I agree with Dr. Sowell on all other listed items on the defense of middleman minorities, from their fiscal responsibility, entrepreneurship, a strong sense of family unity, the very high insistence on high education in the next generations, their highly-admirable qualities of sacrificing the immediate to ensure success later… all of these are more than worthy of immolation.  But I completely disagree with the concept of them enriching themselves by exploiting the ignorance of the poor on matters of monetary responsibility.  The holy books of the major world religions have strong edicts against the charging of usury, all labeling the practice a sin and it wasn’t until Dr. Sowell described it in this way that I began to really see why it would be.

Being “poor” by its nature is an undesirable state, a state of not having enough, of restricted opportunity, of being on the bottom of the societal class hierarchy, of being defenseless by way of limited options in life, and an unenviable desperately survivalist lifestyle.    The missing ingredient that can elevate the poor from these conditions isn’t money, it’s knowledge.  Or more specifically, the applied knowledge that through practice develops into valuable skills.  A poor person who now has the knowledge/skills to repair complex technological equipment, will not be poor for long.  A poor person who has been trained to develop the self-discipline to live beneath his means and save a portion of his meager income until he has enough to finance the beginnings of a long-term plan, will also not be poor for long.   The lack of those very traits that enable the middleman minority to enjoy the fruits of prosperity from their knowledge of the techniques of fiscal responsibility, are why the poor are poor.  They are poor for a lack of knowledge, and their lifestyle is all they know.   They are often confused at the success of other groups, not realizing that success comes from an application of knowledge and skill in those areas, and they grow resentful  at a sense of unfairness born from the false idea that these other groups are successful because they are innately monetarily superior, as opposed to trained to be so.

So if they want to pay for something that they cannot afford, and there are no other means available to get it, they will have to save… to learn how to save… in order to acquire that item.   The practice of doing so every time they need something will develop a potent valuable skill that is a foundational tool of wealth-building.
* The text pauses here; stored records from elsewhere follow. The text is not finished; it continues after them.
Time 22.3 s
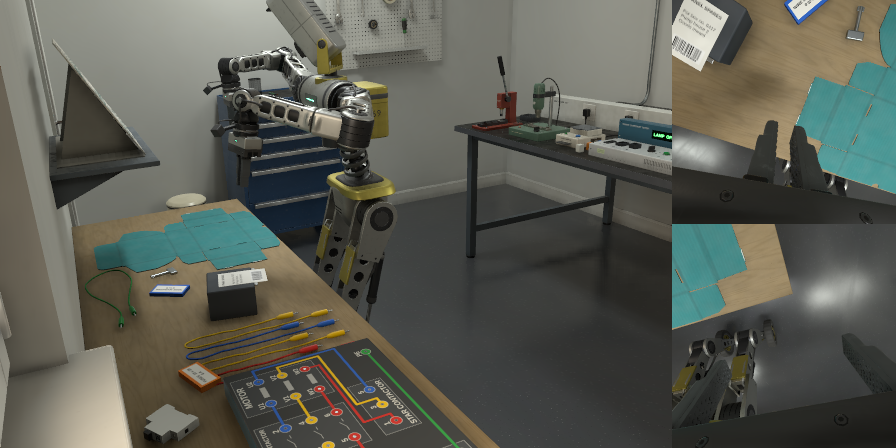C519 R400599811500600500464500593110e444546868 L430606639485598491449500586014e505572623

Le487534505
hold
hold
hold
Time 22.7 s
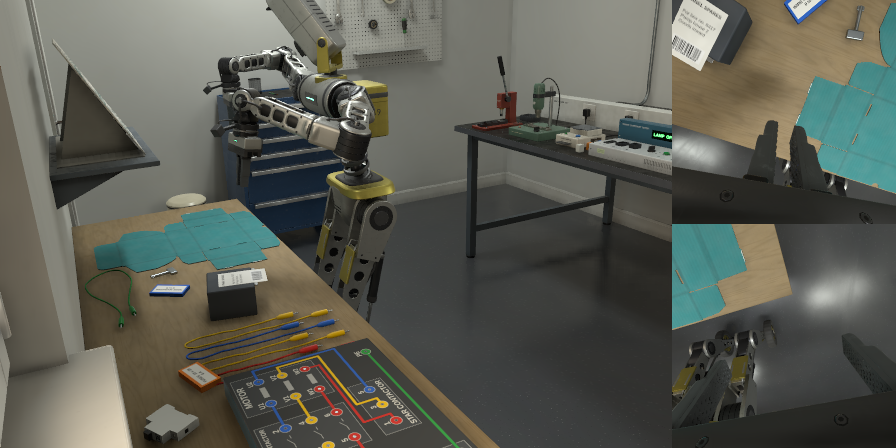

But if an outsider provides an easy out that prevents them from having the motivation to practice the valuable skill of saving, then it will effectively keep them poor, and in fact encourage them to be poor if that easy out, such as a high interest loan, actually makes their problems worse than they were by putting them in debt.     I think it is very wrong to do this, to build your own wealth on the weaknesses of others, absolutely.  These false opportunities that the middleman minorities offer the poor are only traps that give them a temporary sense of relief but actually make their impoverishment worse.  Having very little is one thing, but having a long-term or permanent debt over you as well is something else entirely.    The bottom-line is that the middleman minority possesses the knowledge and the self-discipline to save and build up capital to increase their economic opportunities, and they charge the poor for the use of the fruits of these skills, getting in the way of the poor developing these skills themselves by necessity, and thus helping keep them in poverty.  Putting systems in poor communities that will prevent them from coming up with better solutions – solutions that history has shown will force them to come together to solve – by preying upon their lack of knowledge and the normal trait of a desperate person looking for an easy out, should absolutely be a sin.
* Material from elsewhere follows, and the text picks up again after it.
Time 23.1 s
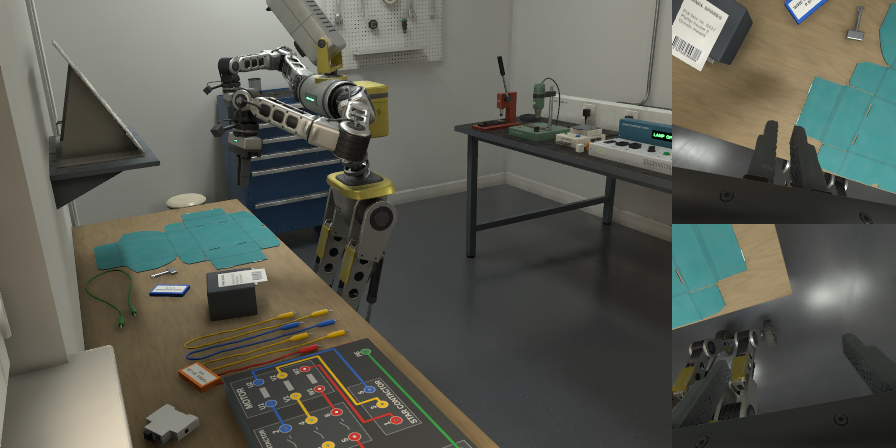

An Embrace of True Art in a High Culture

“You know who to call when you have ghosts, but who do you call when you have monsters?”

One of my guilty pleasures growing up was this goofy little movie called The Monster Squad that came out in 1987, so I probably saw it in ’88 or ’89.  Featuring a group of kids saving the world from Count Dracula and his team of classic Universal beasties, it was a fun and quotable popcorn movie.  There were elements in the kid dynamic that reminded me of The Loser’s Club from Stephen King’s excellent It novel, combined with the super strength demonstrated by Dracula as he casually smashed a bunch of cops, and a really great werewolf transformation ending in the monster bursting out of a phone booth Underdog style.
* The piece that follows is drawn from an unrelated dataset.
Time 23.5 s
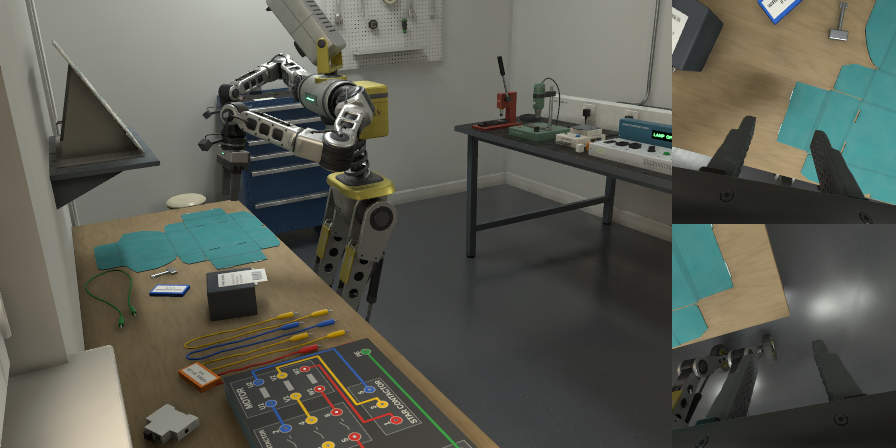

The Monster Squad was a derivative, eclectic mix of a bunch of stuff I liked as a 19 year old: monsters with super powers, the knockoff reuniting of a favorite team of characters from one of my favorite books, and fun pre-CGI special FX.  I considered it to be really cool.  One of the strongest scenes in it was near the beginning, before the monster part started.  The kids would walk past this old house where this reclusive old man lived and made up all kinds of crazy stuff about what he was like.   They referred to him as “The Scary German Guy.”  But when they finally met him out of desperation, he turned out to be very nice and helpful - and would later function as the Abraham Van Helsing of The Monster Squad basically - to help them save the world.  Later on something about that part of the film caused an enormous sense of Déjà vu when I read a popular novel, and then I remembered.

The Scary German Guy was Boo Radley from the book To Kill a Mockingbird.  They just ripped that entire part off and it pisses me OFF.  Yes, in a Frankenstein’s monster of a movie composed of component parts of a lot of different genre elements, that’s the part that ruins the film for me… the blatant theft of another book’s scene.  Not just their version of a similar scene.  No, it’s the same.  Alex Haley used Harold Courlander’s 1967 heavily-researched book The African as a guide for aspects of his own "historical novel" Roots, but they are clearly not the same book despite the controversy.   If you read them both back-to-back you will definitely not feel like you just read the same book twice.   By contrast The Scary German Guy/ Boo Radley issue was an actual theft, and the casual allowance of such things in film and other fiction-fueled industries – treating it like its “normal” and okay to do it – is the reason behind a lot of poor quality, and the overwhelming sensation that we’re watching the same movies and shows, and reading the same books over and over and over again.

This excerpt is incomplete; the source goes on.